Apesar da regulamentação desse importante instituto ter ocorrido de maneira administrativa pelo CNJ, e não por lei aprovada pelo Poder Legislativo, sua força normativa é latente, visto que, conforme exposto, os pactos firmados pelo Estado brasileiro possuem natureza cogente.
Dessa forma, frente à inércia do Poder Legislativo de adaptar o Código de Processo Penal aos pactos firmados, o Conselho Nacional de Justiça acabou tendo que, mesmo tardiamente (23 anos depois do Decreto n. 592/1992), buscar uma solução para garantir a aplicabilidade do instituto no país.

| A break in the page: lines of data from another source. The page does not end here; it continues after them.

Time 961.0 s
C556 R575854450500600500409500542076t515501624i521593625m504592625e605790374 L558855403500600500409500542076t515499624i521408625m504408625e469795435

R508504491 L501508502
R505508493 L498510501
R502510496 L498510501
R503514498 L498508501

A Resolução regulamentou o procedimento da audiência de custódia, determinando a forma de realização de seus atos. Dentre as medidas determinou que o preso tem direito de entrevista reservada com seu advogado, ou defensor público, sem a presença dos policiais.

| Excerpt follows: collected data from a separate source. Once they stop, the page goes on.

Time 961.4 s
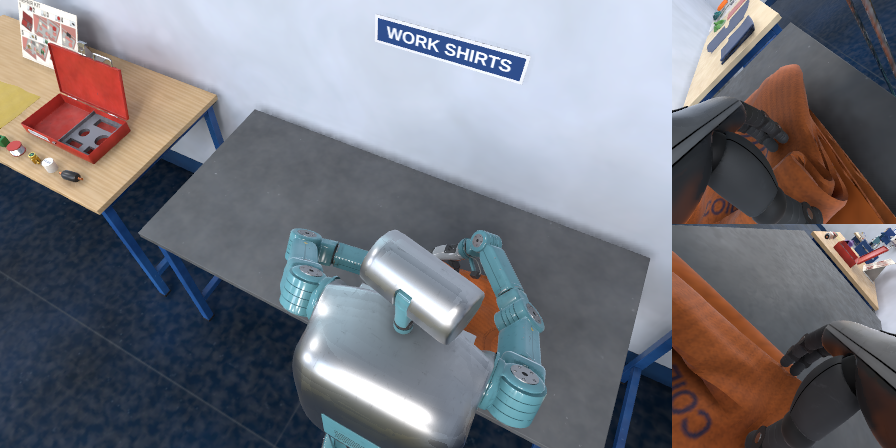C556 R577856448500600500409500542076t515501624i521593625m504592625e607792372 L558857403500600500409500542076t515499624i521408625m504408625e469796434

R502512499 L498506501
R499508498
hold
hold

Estarão presentes na audiência o representante do Ministério Público e o defensor do preso. O juiz procederá conforme o art. 8º da Resolução, fazendo a inquirição do preso e dando oportunidade para as partes fazerem reperguntas. Após, decidirá nos termos do art. 310, CPC.
Ressalta-se que a audiência de custódia deve ser realizada em todo tipo de prisão, seja cautelar ou definitiva.
4. MEDIDAS CONTRÁRIAS
De encontro a todo o exposto, foi apresentada pelo deputado Eduardo Bolsonaro proposta de projeto de lei para que seja anulada a Resolução n. 213/2015 do CNJ, a qual aguarda se incluída em pauta pela Comissão de Constituição e Justiça da Câmara de Deputados.
A medida não há de ser eficaz, visto que, conforme já exposto, o comprometimento do Brasil em realizar as audiências de custódia já foi concretizado através dos pactos firmados. Portanto, a obrigatoriedade do instituto dispensa sua implantação pelo Poder Legislativo.
Por fim, é de se frisar que o Senado aprovou, em novembro de 2016, o Projeto de Lei do Senado n. 554 de 2011, que visa alterar o §1º, do art. 306 do CPP, para acrescentar a obrigatoriedade da apresentação do preso ao juiz em audiência de custódia. O projeto foi encaminhado para a Câmara e espera-se que, em breve, seja aprovado.
CONCLUSÃO
A audiência de custódia é instituto previsto em Pactos Internacionais de Direitos Humanos firmados pelo Brasil, ratificados pelo legislativo e promulgados pelo executivo. A partir do momento que o Brasil se compromete internacionalmente, o cumprimento dos pactos é obrigatório.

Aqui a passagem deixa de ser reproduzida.